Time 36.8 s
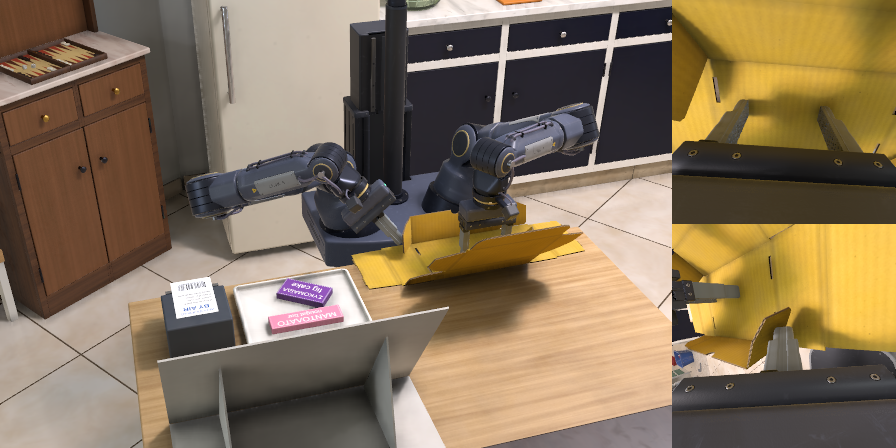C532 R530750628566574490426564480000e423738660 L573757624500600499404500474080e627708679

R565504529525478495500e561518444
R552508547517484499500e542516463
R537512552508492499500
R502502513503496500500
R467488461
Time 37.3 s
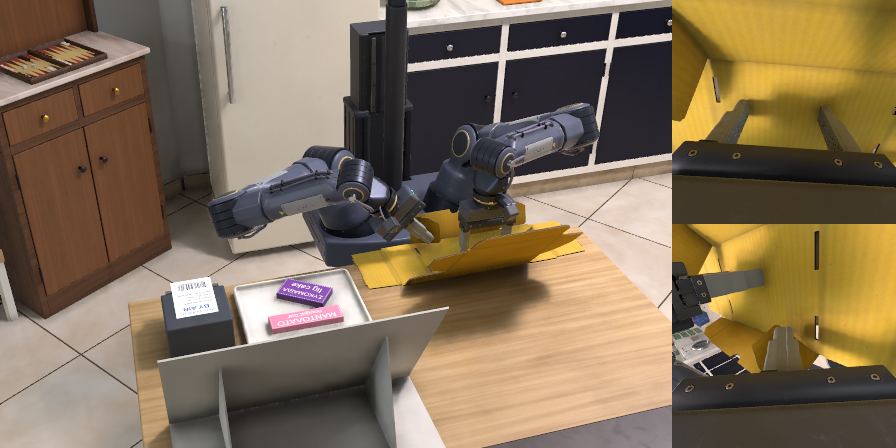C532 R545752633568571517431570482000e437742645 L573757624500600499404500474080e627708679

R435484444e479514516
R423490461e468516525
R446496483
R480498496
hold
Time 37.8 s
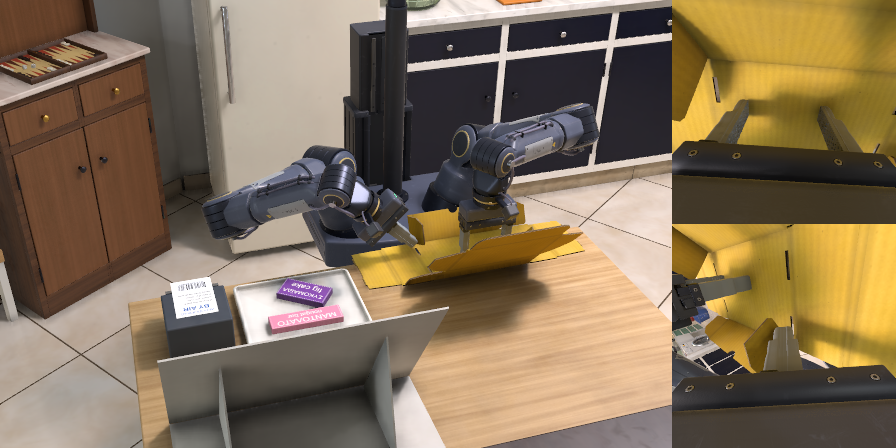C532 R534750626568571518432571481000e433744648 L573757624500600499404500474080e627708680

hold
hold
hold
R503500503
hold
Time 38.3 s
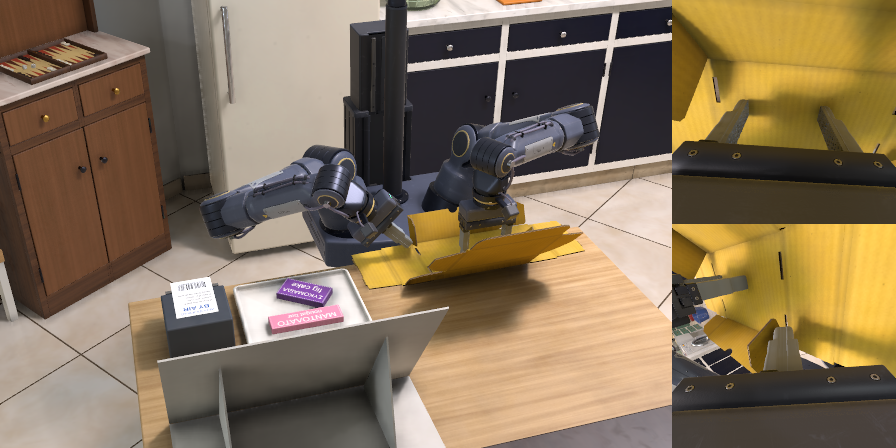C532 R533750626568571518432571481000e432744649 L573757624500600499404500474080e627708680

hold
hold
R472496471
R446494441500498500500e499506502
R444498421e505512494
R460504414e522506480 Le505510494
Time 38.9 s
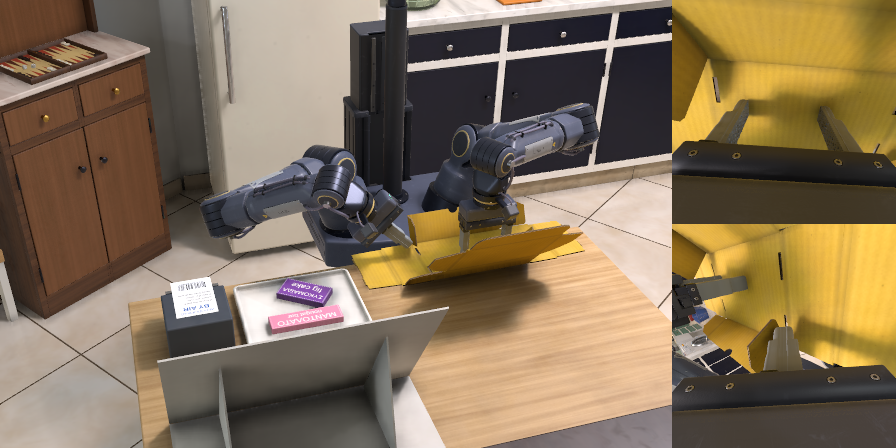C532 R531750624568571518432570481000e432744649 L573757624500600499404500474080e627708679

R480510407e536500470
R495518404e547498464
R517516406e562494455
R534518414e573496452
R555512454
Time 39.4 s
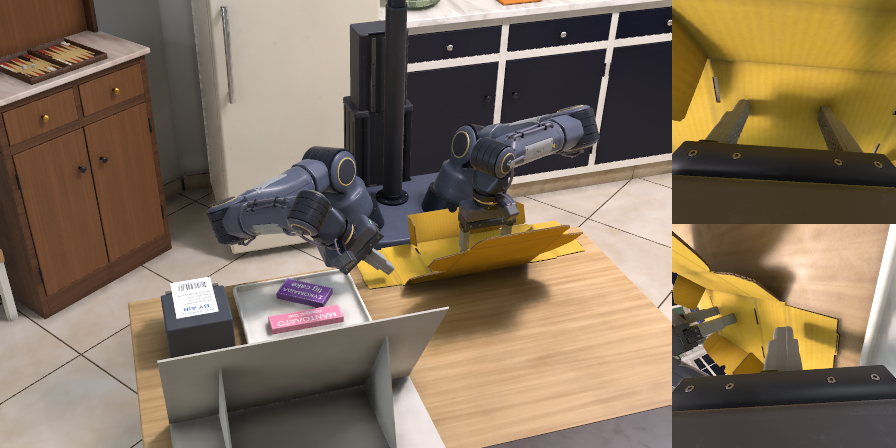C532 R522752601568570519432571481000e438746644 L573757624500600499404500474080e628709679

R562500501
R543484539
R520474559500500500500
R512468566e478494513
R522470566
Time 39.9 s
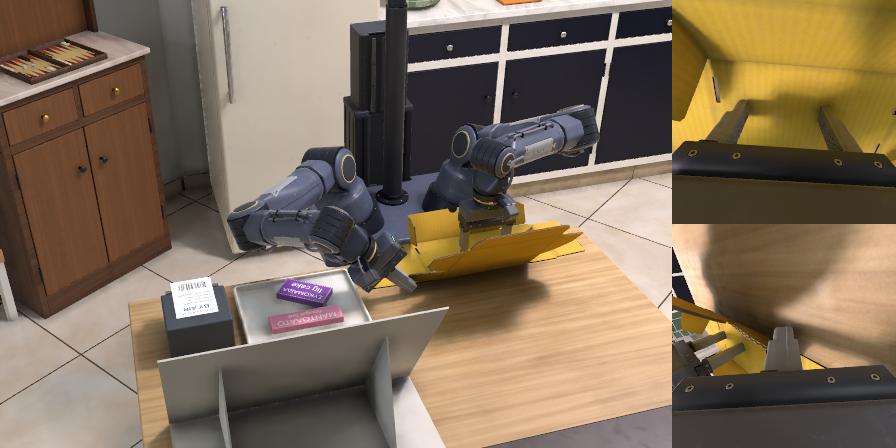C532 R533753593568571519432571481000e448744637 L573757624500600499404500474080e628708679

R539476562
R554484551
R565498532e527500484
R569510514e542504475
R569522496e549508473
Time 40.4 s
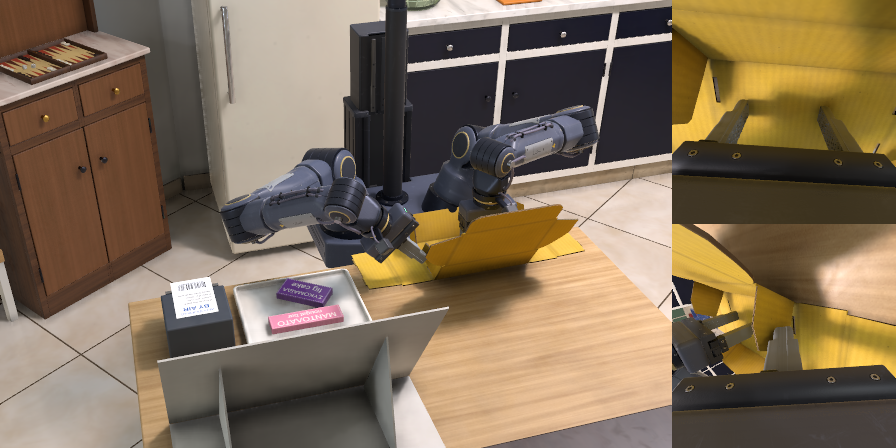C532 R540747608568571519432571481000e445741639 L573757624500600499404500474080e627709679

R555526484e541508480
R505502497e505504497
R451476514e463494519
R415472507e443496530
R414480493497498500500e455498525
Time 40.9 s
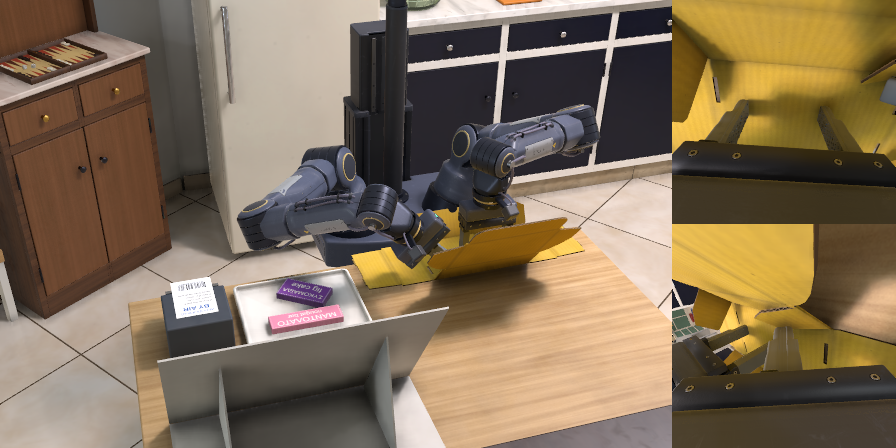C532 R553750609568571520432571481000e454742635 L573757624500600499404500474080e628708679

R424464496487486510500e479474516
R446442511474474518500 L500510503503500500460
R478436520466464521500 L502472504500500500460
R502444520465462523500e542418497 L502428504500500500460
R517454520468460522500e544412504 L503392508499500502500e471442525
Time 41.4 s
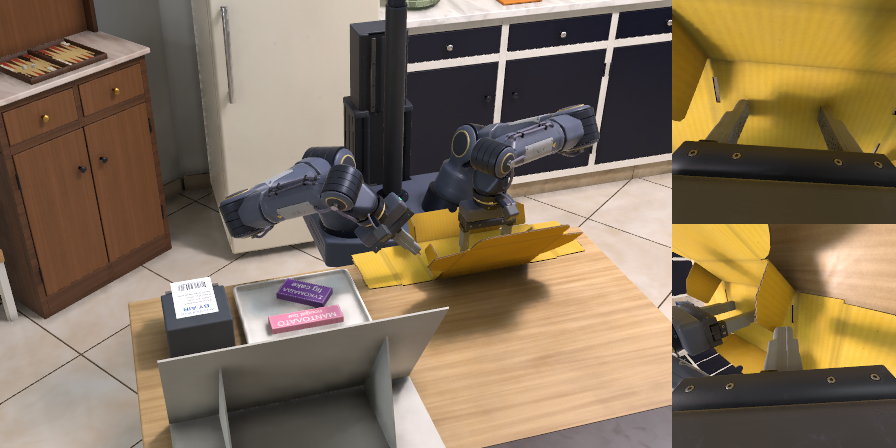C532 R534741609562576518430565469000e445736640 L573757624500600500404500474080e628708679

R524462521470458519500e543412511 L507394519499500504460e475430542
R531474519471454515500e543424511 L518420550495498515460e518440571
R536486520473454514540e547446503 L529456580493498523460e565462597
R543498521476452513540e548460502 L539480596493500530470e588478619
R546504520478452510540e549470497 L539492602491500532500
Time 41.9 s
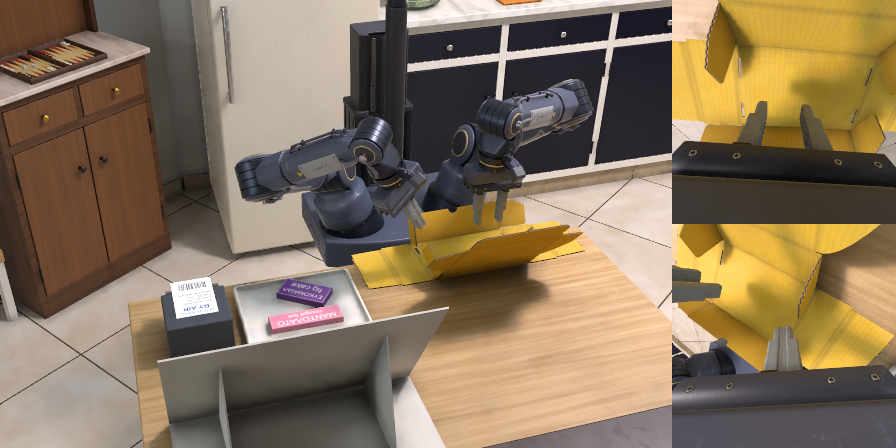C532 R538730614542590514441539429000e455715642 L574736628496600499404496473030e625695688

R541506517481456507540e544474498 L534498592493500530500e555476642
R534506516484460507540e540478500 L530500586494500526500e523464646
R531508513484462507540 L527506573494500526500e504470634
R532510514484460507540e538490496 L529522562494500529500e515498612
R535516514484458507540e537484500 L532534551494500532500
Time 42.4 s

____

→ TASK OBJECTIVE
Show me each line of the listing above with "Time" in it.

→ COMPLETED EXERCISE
Time 36.8 s
Time 37.3 s
Time 37.8 s
Time 38.3 s
Time 38.9 s
Time 39.4 s
Time 39.9 s
Time 40.4 s
Time 40.9 s
Time 41.4 s
Time 41.9 s
Time 42.4 s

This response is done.